O tempo me é escasso e receio que não conseguirei externar aqui todos os pensamentos e sentimentos que me ficaram a adejar no espírito nesta manhã. Há excesso nesta experiência da alma que, mesmo depois da queda, ousa ainda ostentar suas asas esplendorosas e opalinas.
Sem mais rodeios, trago à cena o seguinte trecho do livro O que é realidade, de João Francisco Duarte Júnior. À página 27, lê-se o essencial no tocante ao papel que a linguagem desempenha na fabricação da realidade (realidade que não pré-existe à consciência que a organiza numa estrutura dotada de sentido).
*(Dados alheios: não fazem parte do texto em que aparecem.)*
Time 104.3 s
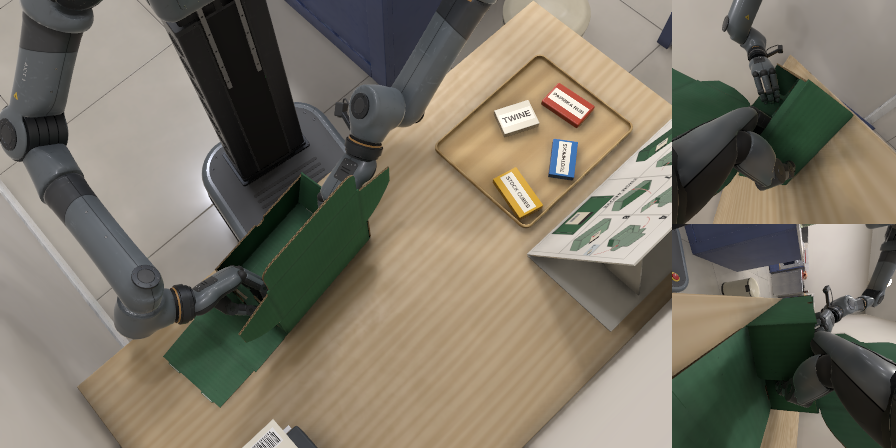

E não há consciência sem palavras. Bakhtin já havia nos ensinado a respeito disso: a realidade da consciência é o signo.

“O ser humano move-se, então, num mundo essencialmente simbólico, sendo os símbolos linguísticos os preponderantes e básicos na edificação deste mundo, na construção da realidade. Como afirmou o filósofo Ludwing Wittgenstein, “os limites de minha linguagem denotam os limites de meu mundo”. Ou seja, o mundo, para mim, circunscreve-se àquilo que pode ser captado por minha consciência, e minha consciência apreende as “coisas” através da linguagem que emprego e que ordena a minha realidade. Assim, o real será sempre um produto da dialética, do jogo existente entre a materialidade do mundo e o sistema de significação utilizado para organizá-lo”.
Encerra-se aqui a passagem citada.